James Madison Papers

To James Madison from Thomas Jefferson, 6 September 1802

From Thomas Jefferson

Monticello Sep. 6. 1802.

Dear Sir

Your’s of the 3d. came to hand yesterday. I am content that the questions relative to Commissioners of bankruptcy and dockets should remain until we meet: altho’ I think there are reasons of weight for not leaving the latter for Congress to do, for that would be abandoning it. The repeal of that law has been unquestionably pleasing to the people generally; and having led Congress to it, we owe to them to produce the facts which will support what they have done. It would rally the public opinion again to what is right, should that any where have been shaken by the volumes of misrepresentation which have been published, and shew we are not to be dismayed by any thing of that kind.
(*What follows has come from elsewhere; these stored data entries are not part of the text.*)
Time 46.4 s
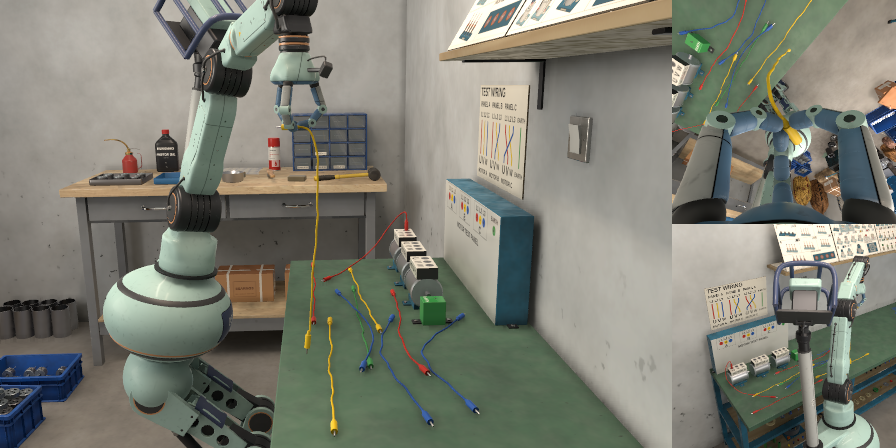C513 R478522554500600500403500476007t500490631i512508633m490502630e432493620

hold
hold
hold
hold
Perhaps our directions may better go to the district attornies to procure the dockets. They have a right as individuals to demand them. I believe we need ask only the cases determined during the year. This would be very short indeed. I do not sufficiently recollect the particulars of the Snow Windsor to be exact on that subject. But I know that I had not a doubt as to the justice of what we concluded before, nor do I see any thing in mr. Thornton’s letter to create a doubt. We did our duty in ordering the vessel away. The delays which followed were such as the vigilance of no government can prevent: and the treaty at length placed her at liberty. If delays are to be paid for by a government, what have we not to demand from Great Britain? I think with you we should shew our sincerity by prosecuting for the departure of the vessel without a clearance, as far as the laws justify.1 I have written to mr. Smith to stop the John Adams.2 The war being returned to it’s former state against Tripoli only, we should reduce our force to what had been concluded on as to that power, as soon as we learn the state of things with Tunis. In the mean time the New York will go on. Mr. Steele’s labours to shew he is agreeable to the Govr. shew pretty clearly the reverse, independent of the Governor’s own evidence. Accept my affectionate esteem & respect.